Recently, the Arc Institute collaborated with NVIDIA, along with researchers from Stanford University, the University of California, Berkeley, and the University of California, San Francisco, to launch the world's largest biological artificial intelligence model - Evo2. This model is based on data from over 128,000 genomes and has been trained on 930 trillion nucleotides, making its scale comparable to the most powerful generative AI language models.

QQ_1740017835097.png

Evo2's deep learning capabilities allow it to quickly identify patterns in the gene sequences of different organisms, saving researchers years of time. The model can accurately identify mutations that cause human diseases and is capable of designing new genomes comparable in length to those of simple bacterial genomes.
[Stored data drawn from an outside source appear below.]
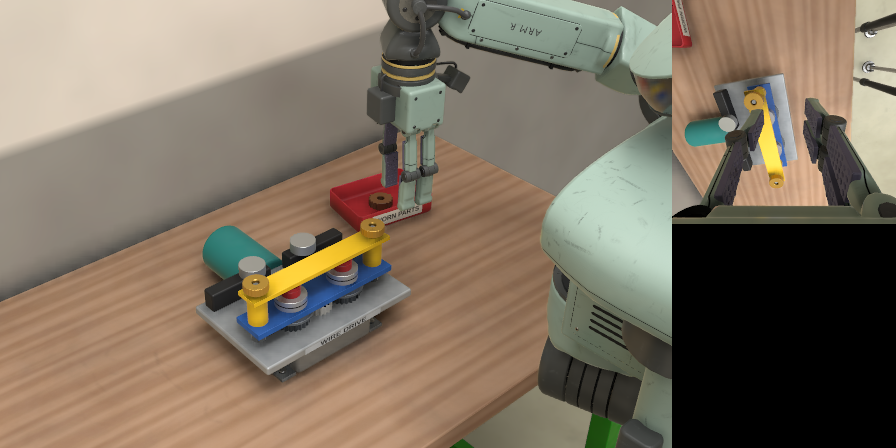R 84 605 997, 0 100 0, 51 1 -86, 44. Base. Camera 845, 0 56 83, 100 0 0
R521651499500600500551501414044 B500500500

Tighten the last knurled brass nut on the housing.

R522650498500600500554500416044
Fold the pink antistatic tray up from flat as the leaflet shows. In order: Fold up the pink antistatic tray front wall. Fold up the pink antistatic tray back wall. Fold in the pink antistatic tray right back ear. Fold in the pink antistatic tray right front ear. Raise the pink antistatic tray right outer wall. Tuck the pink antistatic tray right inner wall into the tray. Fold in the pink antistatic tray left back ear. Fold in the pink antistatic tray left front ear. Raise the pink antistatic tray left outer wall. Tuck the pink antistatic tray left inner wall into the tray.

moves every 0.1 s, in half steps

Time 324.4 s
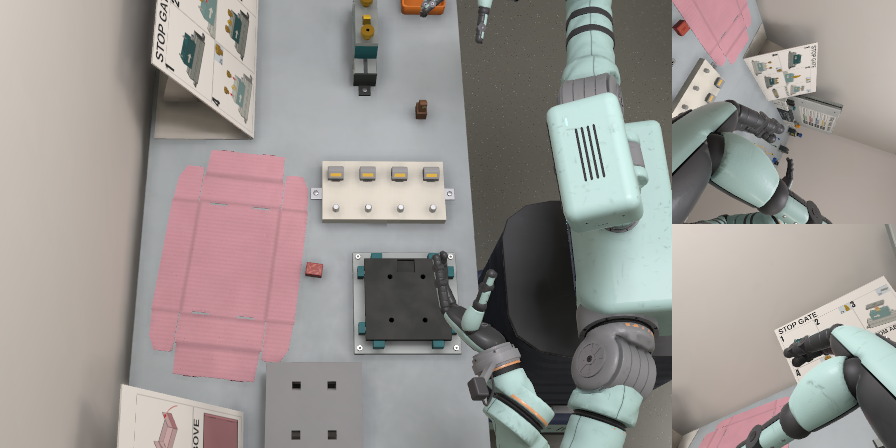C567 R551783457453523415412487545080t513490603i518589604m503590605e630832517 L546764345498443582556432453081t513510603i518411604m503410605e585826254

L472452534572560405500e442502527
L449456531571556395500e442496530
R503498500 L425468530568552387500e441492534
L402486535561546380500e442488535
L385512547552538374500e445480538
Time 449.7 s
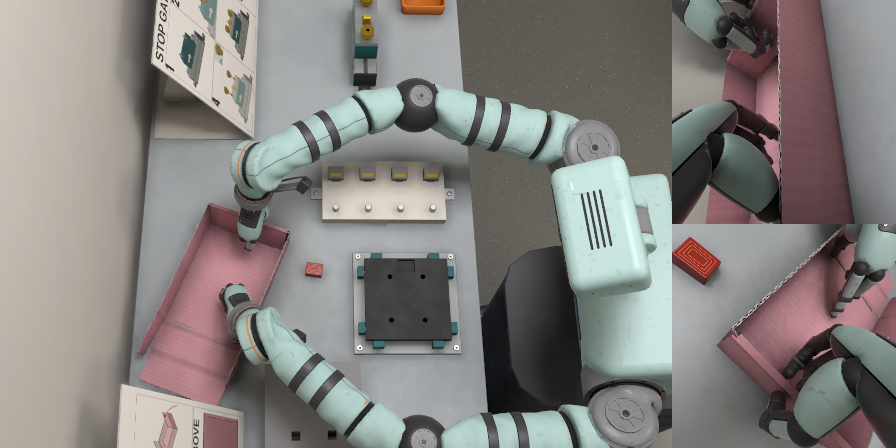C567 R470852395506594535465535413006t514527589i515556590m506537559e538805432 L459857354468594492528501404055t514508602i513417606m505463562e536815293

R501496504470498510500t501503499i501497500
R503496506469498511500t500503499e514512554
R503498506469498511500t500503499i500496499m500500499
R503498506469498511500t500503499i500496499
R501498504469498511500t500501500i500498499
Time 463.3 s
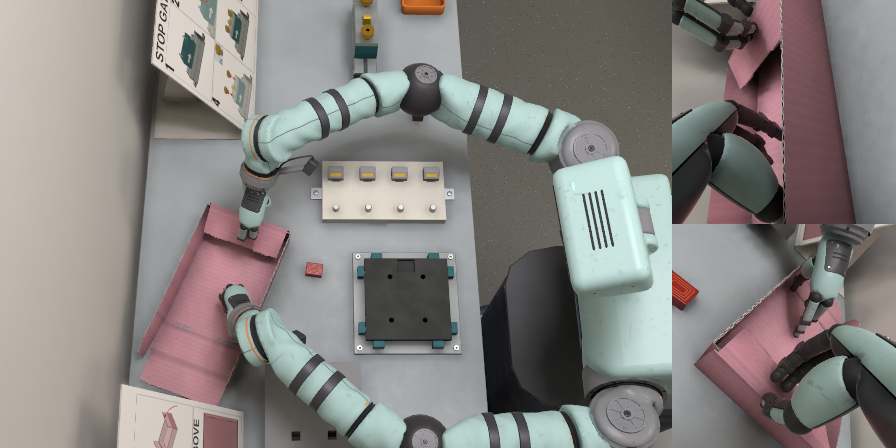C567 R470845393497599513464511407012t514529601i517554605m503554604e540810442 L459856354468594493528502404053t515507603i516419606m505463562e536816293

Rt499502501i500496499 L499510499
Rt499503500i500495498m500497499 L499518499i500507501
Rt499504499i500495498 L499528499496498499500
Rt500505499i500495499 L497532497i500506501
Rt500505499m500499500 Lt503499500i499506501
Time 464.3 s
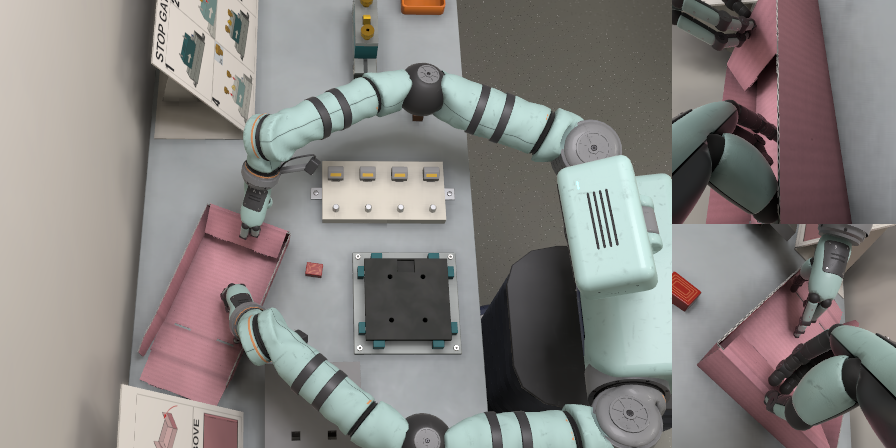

The development team of Evo2 announced that detailed information about the model will be released on February 19, 2025, along with a user-friendly interface called Evo Designer. The code for Evo2 has been made publicly available on Arc's GitHub and has been integrated into NVIDIA's BioNeMo framework to facilitate scientific research advancements.

Compared to its predecessor, Evo1, Evo2 not only expands the data range to include data from bacteria, archaea, viruses, and eukaryotes such as humans and plants, but it also marks a significant moment in the field of generative biology, enabling machines to "read, write, and think" in the language of nucleotides.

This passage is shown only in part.